950 ℃下DZ411镍基高温合金NiCoCrAlY涂层热腐蚀行为

邓尕平1, 赵杰1, 高凯1, 王威2, 刘欢2, 曹铁山1, 程从前,1

1 大连理工大学 材料科学与工程学院 大连 116024

2 中国航发沈阳发动机研究所 沈阳 110015

Hot Corrosion Behavior of DZ411 Nickel-Based Superalloy NiCoCrAlY Coating at 950 oC

DENG Gaping1, ZHAO Jie1, GAO Kai1, WANG Wei2, LIU Huan2, CAO Tieshan1, CHENG Congqian,1

1 School of Materials Science and Engineering, Dalian University of Technology, Dalian 116024, China

2 AECC Shenyang Engine Research Institute, Shenyang 110015, China

通讯作者: 程从前,cqcheng@dlut.edu.cn,主要从事高温腐蚀与寿命评价、表面电化学腐蚀检测新技术研究

收稿日期: 2024-11-21   修回日期: 2025-01-06  

基金资助: 船用燃气轮机基础研究项目(MGT2023001)

Corresponding authors: CHENG Congqian, professor, Tel:(0411)84709076, E-mail:cqcheng@dlut.edu.cn

Received: 2024-11-21   Revised: 2025-01-06  

Fund supported: Basic Research Project for Marine Gas Turbines(MGT2023001)

作者简介 About authors

邓尕平,男,2000年生,硕士

摘要

为了揭示NiCoCrAlY涂层在900 ℃以上熔盐环境中的热腐蚀机制与失效行为,本工作在常规称重研究方法基础上,考虑熔盐挥发对涂盐样品质量的影响,研究了950 ℃下DZ411合金NiCoCrAlY涂层在Na2SO4盐膜及Na2SO4与NaCl组成的混合盐膜中的热腐蚀动力学行为、表/界面组织和成分特征。
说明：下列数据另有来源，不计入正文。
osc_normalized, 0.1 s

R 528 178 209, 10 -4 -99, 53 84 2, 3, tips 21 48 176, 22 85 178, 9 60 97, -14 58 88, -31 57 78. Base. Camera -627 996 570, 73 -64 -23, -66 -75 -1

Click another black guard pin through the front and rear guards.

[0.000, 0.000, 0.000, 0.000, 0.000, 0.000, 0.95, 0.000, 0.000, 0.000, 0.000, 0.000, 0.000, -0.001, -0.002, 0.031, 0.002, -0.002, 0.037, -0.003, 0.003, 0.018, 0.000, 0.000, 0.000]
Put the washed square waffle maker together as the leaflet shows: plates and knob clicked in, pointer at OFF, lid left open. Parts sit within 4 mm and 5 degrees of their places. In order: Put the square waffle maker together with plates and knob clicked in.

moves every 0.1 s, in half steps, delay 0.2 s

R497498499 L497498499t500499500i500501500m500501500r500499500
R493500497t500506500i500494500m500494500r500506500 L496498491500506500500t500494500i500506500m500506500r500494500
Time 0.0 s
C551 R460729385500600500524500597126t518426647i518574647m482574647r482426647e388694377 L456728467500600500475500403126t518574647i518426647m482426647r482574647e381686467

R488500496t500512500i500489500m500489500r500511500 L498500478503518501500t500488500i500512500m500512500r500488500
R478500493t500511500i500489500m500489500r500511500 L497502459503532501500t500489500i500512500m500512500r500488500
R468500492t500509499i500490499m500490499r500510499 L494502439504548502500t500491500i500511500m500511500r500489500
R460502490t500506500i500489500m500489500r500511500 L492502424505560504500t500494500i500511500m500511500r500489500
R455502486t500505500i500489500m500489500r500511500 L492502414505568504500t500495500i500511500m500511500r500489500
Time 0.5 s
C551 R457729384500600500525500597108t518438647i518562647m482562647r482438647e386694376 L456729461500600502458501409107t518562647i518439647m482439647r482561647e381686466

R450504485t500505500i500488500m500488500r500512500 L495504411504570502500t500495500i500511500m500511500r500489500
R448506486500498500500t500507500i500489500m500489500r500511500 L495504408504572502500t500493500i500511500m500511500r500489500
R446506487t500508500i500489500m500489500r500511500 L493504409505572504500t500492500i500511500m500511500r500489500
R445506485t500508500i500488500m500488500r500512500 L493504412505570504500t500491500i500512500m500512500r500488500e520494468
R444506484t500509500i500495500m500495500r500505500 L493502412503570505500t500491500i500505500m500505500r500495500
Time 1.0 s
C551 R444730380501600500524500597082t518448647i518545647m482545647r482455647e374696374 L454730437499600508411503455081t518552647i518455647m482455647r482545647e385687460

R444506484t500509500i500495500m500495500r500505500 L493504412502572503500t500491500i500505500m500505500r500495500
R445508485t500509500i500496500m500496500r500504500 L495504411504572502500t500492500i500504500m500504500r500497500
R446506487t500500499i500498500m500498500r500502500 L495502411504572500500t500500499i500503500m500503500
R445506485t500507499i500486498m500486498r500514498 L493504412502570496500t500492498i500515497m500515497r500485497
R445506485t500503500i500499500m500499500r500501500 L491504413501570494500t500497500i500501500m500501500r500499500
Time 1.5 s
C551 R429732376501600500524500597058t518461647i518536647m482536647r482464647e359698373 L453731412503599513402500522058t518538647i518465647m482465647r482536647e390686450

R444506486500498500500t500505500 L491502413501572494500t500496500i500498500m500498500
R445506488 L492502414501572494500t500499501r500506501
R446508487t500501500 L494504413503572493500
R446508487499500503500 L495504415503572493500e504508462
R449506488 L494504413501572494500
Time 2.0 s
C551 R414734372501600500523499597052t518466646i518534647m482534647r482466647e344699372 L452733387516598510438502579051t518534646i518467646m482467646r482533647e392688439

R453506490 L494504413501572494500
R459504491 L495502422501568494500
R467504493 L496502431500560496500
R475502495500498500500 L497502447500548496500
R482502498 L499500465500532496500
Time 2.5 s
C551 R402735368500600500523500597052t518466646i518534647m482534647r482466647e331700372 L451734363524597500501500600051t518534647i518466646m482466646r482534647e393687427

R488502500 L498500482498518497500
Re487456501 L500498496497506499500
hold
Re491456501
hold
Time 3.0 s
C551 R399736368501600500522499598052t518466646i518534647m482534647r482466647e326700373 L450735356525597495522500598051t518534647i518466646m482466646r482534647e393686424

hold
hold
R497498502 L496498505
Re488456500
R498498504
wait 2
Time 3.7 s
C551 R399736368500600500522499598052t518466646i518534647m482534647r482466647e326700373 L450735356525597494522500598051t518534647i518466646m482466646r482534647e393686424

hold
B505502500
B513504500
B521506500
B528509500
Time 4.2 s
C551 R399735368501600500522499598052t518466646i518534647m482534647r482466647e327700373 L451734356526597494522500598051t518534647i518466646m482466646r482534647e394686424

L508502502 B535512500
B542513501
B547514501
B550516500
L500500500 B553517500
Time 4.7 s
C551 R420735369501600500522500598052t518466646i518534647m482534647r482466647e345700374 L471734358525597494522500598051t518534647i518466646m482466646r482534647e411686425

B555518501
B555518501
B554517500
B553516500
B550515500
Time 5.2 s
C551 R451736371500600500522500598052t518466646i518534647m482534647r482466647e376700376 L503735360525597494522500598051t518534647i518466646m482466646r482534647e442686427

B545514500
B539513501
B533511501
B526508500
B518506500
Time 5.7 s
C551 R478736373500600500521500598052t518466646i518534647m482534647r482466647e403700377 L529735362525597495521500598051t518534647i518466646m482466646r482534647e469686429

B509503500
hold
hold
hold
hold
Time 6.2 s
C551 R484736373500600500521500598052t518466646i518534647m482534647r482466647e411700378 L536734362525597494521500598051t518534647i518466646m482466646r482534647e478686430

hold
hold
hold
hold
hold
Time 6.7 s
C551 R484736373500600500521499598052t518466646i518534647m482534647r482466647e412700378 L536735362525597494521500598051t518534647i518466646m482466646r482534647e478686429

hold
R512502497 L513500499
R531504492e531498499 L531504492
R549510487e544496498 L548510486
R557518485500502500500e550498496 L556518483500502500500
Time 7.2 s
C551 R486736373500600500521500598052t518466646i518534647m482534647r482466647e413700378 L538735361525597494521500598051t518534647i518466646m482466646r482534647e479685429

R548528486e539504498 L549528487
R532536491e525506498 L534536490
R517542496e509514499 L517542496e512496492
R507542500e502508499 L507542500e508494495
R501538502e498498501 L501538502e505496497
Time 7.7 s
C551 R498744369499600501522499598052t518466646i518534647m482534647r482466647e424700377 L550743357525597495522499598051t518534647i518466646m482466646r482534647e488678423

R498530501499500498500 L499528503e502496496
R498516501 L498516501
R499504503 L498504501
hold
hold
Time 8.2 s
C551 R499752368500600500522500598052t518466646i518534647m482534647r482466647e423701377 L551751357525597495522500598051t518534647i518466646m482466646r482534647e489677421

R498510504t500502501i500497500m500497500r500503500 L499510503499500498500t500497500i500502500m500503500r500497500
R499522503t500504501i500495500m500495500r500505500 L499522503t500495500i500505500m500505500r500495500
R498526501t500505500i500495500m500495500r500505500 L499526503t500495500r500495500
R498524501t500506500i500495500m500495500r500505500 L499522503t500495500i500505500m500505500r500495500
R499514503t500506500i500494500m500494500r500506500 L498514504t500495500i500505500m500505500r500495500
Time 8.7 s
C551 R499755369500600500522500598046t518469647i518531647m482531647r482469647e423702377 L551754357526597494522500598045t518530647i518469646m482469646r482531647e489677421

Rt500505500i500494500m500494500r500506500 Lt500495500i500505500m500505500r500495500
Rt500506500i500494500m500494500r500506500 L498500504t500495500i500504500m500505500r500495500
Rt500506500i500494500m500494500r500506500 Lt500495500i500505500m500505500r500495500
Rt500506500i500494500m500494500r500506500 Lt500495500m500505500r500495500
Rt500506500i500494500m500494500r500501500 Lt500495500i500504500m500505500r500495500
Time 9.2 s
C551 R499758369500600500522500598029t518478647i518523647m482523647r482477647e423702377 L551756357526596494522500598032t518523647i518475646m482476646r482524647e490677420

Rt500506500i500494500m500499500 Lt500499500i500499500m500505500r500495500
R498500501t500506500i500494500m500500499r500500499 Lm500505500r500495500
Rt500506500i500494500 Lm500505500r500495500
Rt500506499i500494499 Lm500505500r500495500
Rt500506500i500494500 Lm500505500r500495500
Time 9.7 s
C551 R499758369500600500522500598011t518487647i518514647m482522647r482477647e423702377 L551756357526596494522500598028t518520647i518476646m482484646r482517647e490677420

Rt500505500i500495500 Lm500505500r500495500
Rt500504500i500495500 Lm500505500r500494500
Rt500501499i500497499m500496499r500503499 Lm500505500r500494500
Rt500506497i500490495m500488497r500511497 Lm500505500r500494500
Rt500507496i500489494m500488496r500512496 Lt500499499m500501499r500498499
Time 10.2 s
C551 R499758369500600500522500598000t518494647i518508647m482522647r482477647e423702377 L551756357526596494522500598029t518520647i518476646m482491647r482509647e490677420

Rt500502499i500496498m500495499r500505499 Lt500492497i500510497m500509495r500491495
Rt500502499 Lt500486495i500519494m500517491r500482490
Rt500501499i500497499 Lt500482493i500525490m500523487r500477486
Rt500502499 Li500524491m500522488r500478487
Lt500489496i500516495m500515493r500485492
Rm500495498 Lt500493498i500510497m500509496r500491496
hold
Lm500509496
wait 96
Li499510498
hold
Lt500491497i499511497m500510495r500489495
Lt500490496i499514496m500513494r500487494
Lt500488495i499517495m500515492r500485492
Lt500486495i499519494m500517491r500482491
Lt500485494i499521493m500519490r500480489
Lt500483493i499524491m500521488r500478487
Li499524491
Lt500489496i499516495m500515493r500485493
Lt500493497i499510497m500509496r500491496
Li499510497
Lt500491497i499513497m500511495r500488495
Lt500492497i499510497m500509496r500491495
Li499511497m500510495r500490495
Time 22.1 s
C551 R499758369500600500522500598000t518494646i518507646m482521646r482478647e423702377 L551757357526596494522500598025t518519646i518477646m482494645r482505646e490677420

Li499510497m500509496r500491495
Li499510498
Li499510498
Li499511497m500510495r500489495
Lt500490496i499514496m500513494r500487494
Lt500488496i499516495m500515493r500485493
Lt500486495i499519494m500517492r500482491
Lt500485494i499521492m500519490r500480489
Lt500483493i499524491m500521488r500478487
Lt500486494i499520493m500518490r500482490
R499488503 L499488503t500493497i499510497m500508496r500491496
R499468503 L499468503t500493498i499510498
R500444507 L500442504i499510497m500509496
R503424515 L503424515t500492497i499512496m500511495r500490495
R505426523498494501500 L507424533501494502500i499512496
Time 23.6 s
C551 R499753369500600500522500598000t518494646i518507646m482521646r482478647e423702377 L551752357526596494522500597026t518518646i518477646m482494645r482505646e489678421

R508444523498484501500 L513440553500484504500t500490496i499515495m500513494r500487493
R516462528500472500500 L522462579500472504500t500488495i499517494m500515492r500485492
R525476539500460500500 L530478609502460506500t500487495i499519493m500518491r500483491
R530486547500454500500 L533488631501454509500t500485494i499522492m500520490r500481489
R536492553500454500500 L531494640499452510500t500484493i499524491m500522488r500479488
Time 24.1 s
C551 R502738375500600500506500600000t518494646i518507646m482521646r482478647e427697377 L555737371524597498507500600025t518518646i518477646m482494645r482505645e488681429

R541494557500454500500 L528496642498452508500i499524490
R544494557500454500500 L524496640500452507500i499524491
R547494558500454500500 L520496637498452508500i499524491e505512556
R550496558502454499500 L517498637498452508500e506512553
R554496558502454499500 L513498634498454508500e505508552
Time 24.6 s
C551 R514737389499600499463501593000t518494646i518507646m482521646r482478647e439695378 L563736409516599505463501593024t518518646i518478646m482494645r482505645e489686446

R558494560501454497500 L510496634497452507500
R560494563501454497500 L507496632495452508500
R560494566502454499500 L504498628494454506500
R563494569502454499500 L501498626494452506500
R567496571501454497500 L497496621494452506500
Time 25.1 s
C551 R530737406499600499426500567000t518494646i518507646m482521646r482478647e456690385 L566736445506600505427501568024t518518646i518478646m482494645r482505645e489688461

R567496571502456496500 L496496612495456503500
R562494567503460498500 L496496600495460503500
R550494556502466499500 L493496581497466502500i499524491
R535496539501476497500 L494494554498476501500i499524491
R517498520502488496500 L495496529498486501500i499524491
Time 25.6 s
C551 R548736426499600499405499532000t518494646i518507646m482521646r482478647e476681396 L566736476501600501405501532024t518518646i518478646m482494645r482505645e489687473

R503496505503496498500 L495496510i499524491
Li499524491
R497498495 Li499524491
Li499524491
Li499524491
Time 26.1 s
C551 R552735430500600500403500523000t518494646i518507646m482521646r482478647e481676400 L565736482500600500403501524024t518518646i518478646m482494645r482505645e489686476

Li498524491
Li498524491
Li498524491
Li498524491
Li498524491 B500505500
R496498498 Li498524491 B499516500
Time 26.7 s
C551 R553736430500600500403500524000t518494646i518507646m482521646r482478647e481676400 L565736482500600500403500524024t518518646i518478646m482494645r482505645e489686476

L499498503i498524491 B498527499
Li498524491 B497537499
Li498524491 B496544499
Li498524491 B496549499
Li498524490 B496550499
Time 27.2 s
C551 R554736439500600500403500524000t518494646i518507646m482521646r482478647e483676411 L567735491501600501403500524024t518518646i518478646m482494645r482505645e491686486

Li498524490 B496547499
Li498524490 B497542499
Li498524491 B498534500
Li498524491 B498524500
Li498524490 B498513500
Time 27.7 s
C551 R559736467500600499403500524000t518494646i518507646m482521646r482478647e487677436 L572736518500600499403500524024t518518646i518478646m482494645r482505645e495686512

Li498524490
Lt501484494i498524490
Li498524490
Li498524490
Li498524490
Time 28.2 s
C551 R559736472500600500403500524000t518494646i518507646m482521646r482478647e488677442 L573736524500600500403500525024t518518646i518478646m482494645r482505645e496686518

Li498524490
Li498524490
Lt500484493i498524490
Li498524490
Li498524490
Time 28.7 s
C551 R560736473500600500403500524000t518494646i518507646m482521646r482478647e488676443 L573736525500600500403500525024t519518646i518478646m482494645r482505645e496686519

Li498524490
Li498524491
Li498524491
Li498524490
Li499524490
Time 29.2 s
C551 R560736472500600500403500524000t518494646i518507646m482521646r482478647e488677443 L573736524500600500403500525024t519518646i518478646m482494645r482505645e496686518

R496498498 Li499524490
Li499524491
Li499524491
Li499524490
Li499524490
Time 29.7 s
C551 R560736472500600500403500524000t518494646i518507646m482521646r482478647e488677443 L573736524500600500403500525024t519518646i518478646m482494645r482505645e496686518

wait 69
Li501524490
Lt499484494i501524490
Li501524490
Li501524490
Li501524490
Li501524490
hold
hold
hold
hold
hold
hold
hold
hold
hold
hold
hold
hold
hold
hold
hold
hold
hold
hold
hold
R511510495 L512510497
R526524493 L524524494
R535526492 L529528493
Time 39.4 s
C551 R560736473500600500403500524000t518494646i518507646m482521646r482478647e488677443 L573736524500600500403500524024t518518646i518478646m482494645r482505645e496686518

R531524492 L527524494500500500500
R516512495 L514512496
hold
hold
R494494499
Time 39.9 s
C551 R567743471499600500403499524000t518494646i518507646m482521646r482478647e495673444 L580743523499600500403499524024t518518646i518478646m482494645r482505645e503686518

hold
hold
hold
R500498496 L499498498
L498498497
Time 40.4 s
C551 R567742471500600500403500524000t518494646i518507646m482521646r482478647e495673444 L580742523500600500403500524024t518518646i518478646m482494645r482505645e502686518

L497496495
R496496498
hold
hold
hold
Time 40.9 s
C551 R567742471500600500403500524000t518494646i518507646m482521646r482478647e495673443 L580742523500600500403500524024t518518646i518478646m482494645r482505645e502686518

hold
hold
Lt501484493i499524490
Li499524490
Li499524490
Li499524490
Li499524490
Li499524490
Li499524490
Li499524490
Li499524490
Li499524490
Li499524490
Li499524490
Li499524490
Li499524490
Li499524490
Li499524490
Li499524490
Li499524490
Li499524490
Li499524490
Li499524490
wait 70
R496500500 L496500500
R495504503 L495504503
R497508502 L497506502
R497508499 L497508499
结果表明,经热盐挥发质量校准后,常规热腐蚀减重动力学曲线显示,试样热腐蚀后质量增加,且混合盐环境下的腐蚀增重速率大于纯硫盐环境;2种盐膜条件下的腐蚀产物层结构类似,外层为Al2O3氧化层,中间层为以Al2O3和Cr2O3为主的疏松氧化物,内层为互扩散区,且在基体界面前沿析出大量Al2S3和Cr2S3。此外,与纯硫盐环境相比,混合盐中的氯盐通过氯化反应促进了S、O元素的扩散,从而加速了涂层的劣化进程。

关键词: NiCoCrAlY涂层; DZ411合金; 热腐蚀; 扩散

Abstract

NiCoCrAlY coatings offer good resistance to high-temperature oxidation and corrosion, making them an effective protective layer for gas turbine blades. However, in marine environments, these coatings are susceptible to hot corrosion damage, considerably affecting service lifespan and safety. With the development of modern gas turbines with high efficiency and power, the service temperatures of their blades have increased. An in-depth understanding of the hot corrosion mechanisms of NiCoCrAlY coatings above 900 oC is crucial for developing advanced gas turbine blade materials suitable for marine applications. This study investigates the hot corrosion kinetics using conventional gravimetric analysis while considering the quality effect of molten salt volatilization. XRD, SEM, and EDS were used to analyze the surface and interface microstructures, as well as the compositional characteristics of the NiCoCrAlY coating on the DZ411 alloy. These analyses were performed after exposure at 950 oC under a Na2SO4 salt film and a mixed salt film comprising Na2SO4 and NaCl. Results demonstrated that after modifying conventional hot corrosion mass-loss kinetics to consider molten salt volatilization, the hot corrosion mass change becomes a mass gain. The mass gain rate was higher in mixed salt environments than in pure sulfate environments. The hot corrosion mass gain of the alloy is attributed to cyclic oxidation-sulfidation reactions in the coating. Cross-sectional analysis of the corrosion product layer revealed a similar structure under both salt conditions: an outer layer of Al2O3, a middle layer of porous oxides dominated by Al2O3 and Cr2O3, and an inner interdiffusion zone. In addition, Al2S3 and Cr2S3 precipitates were present at the coating-substrate interface. Furthermore, the presence of chloride salt in the mixed salt environment facilitated chlorination reactions, promoting the diffusion of sulfur and oxygen, and accelerating the degradation of the coating compared with the pure sulfate condition.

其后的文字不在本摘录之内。